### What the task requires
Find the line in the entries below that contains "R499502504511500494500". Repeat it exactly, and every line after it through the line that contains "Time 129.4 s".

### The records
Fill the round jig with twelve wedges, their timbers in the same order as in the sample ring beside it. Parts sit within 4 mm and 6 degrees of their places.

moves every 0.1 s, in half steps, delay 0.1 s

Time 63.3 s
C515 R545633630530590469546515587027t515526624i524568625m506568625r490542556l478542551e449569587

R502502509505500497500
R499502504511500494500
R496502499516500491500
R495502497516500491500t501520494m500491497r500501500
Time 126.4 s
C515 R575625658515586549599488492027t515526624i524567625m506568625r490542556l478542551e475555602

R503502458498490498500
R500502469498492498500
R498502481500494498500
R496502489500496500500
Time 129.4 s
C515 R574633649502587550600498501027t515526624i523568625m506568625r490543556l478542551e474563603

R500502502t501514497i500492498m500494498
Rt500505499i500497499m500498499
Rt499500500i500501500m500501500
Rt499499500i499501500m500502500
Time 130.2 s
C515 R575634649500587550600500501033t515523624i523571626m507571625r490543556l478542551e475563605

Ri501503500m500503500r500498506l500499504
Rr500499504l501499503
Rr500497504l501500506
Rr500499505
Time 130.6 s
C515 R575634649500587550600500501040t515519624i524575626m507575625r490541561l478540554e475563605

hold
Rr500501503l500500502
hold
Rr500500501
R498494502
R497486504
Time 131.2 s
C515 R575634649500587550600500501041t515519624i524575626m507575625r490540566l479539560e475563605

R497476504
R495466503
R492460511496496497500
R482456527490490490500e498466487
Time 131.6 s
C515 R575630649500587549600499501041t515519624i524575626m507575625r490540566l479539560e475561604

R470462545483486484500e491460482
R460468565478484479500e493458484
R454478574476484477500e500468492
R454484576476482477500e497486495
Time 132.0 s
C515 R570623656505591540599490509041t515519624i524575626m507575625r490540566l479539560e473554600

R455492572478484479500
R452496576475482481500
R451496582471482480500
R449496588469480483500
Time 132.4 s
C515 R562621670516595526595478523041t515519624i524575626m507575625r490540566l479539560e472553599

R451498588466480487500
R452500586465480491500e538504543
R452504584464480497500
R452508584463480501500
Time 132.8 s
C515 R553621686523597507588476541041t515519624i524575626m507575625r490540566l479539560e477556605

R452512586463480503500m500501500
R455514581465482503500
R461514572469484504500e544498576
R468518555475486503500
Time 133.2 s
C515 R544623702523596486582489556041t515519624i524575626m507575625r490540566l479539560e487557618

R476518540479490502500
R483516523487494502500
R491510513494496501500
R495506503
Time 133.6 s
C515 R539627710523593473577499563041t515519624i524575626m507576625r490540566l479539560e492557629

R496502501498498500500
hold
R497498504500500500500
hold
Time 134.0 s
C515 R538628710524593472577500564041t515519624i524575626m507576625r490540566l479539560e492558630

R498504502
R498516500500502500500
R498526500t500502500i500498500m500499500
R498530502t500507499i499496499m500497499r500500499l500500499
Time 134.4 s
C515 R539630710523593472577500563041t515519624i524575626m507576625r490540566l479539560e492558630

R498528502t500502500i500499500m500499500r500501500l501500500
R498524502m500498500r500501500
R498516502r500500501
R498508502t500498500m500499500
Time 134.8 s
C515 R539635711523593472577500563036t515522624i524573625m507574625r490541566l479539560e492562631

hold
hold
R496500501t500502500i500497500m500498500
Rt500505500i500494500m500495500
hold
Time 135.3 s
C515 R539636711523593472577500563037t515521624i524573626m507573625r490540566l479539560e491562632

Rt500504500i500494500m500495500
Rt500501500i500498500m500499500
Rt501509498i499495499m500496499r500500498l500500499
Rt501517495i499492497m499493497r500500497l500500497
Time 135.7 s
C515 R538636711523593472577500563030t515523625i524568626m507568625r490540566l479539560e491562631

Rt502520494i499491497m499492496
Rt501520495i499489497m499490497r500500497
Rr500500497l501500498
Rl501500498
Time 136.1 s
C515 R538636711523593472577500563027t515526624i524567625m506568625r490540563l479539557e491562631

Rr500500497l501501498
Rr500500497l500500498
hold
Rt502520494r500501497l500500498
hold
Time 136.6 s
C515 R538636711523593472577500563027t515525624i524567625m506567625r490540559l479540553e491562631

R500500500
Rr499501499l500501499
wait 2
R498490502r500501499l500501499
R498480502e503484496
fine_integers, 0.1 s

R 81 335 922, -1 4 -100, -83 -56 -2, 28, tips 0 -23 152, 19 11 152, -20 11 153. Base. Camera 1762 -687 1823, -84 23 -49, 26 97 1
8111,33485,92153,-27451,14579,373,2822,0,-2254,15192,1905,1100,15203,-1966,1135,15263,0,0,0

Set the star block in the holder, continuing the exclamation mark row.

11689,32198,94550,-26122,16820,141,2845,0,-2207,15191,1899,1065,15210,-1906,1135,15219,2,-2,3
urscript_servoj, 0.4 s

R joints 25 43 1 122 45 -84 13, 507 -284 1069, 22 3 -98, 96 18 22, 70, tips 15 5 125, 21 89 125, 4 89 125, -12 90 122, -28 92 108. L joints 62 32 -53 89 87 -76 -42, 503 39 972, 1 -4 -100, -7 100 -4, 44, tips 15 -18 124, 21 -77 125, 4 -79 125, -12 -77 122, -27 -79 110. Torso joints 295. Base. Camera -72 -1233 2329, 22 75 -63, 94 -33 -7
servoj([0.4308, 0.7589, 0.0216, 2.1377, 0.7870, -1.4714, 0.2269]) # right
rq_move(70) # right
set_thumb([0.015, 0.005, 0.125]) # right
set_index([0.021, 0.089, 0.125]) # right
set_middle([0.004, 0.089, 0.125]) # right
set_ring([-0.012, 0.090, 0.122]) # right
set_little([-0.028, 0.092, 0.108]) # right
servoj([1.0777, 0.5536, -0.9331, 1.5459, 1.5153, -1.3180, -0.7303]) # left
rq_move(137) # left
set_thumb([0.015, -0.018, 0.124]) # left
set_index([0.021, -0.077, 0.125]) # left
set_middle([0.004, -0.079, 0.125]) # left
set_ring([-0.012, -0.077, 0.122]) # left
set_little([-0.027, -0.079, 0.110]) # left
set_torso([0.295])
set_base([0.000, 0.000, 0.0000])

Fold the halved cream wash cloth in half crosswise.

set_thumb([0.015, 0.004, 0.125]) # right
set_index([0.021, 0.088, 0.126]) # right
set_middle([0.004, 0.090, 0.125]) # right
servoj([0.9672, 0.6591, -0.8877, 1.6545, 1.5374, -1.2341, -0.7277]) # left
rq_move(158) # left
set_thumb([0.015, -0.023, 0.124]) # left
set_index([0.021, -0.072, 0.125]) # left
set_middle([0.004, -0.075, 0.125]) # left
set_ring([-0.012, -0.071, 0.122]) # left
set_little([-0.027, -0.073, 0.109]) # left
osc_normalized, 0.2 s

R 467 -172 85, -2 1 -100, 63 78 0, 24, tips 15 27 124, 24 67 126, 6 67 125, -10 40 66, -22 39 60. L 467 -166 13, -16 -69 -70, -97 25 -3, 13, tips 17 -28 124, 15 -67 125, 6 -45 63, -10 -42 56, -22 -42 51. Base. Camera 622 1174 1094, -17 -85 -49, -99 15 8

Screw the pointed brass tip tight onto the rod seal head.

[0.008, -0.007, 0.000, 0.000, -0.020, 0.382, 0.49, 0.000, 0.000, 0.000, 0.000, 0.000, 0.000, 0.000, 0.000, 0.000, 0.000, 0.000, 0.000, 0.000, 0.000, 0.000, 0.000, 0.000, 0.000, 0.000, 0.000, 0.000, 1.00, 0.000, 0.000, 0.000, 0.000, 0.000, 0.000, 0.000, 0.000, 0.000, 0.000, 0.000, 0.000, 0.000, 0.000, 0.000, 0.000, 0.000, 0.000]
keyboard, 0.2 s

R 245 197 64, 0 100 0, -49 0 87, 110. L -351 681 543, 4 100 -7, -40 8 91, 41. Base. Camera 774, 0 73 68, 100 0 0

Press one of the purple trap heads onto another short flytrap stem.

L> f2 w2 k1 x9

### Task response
R499502504511500494500
R496502499516500491500
R495502497516500491500t501520494m500491497r500501500
Time 126.4 s
C515 R575625658515586549599488492027t515526624i524567625m506568625r490542556l478542551e475555602

R503502458498490498500
R500502469498492498500
R498502481500494498500
R496502489500496500500
Time 129.4 s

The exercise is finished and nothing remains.